Mykids is right that under federal law, individual insurance is for the most part guaranteed renewable and a policy cannot be cancelled based on filing a claim. However, it is a state issue as to whether an insurance company can raise your rates based on your claims experience or age. To check rights under your state's law look at the Georgetown guide at www.healthinsuranceinfo.net.

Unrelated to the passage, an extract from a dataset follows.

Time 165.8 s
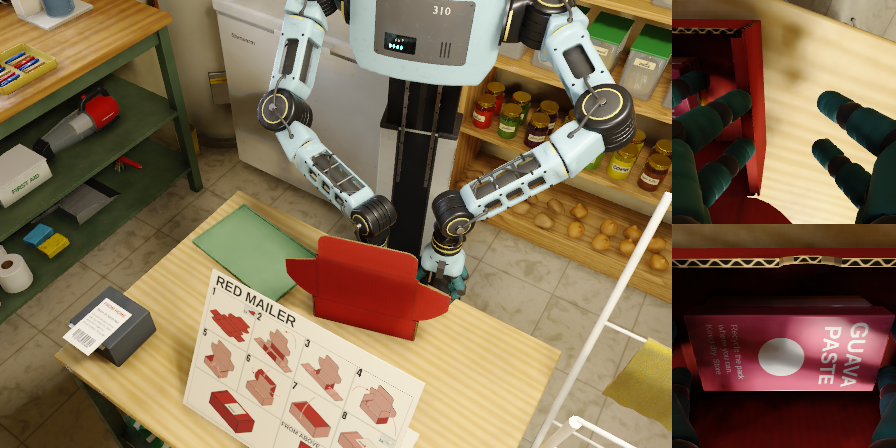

Even though policies are guaranteed renewable, there are exceptions to this guaranty. For example, the insurance company can terminate the plan for everyone in the plan. In that case, the company could require everyone to re-apply for a new plan and refuse coverage to those who don't meet their underwriting standards at the time. Also, temporary insurance is not guaranteed renewable--don't buy it unless you have to.
 
Martha said:
Even though policies are guaranteed renewable, there are exceptions to this guaranty. For example, the insurance company can terminate the plan for everyone in the plan. In that case, the company could require everyone to re-apply for a new plan and refuse coverage to those who don't meet their underwriting standards at the time.

Hmmm...it doesn't sound like the guarantee is much of a guarantee. I wonder how often the insurance company gets one person in a plan who develops, say, cancer, so they terminate the whole plan to get rid of that expensive case?
 
Martha said:
Even though policies are guaranteed renewable, there are exceptions to this guaranty. For example, the insurance company can terminate the plan for everyone in the plan. In that case, the company could require everyone to re-apply for a new plan and refuse coverage to those who don't meet their underwriting standards at the time.

IMO, this is perhaps the biggest risk one faces in the individual insurance market. Even if you are healthy when you initially buy your coverage, if the insurance company decides to exit the individual insurance market in your state, you may not be able to get affordable coverage if you have developed a "pre-existing condition" in the interim. You can have paid the premiums for many years, and then when you need the insurance, it is gone.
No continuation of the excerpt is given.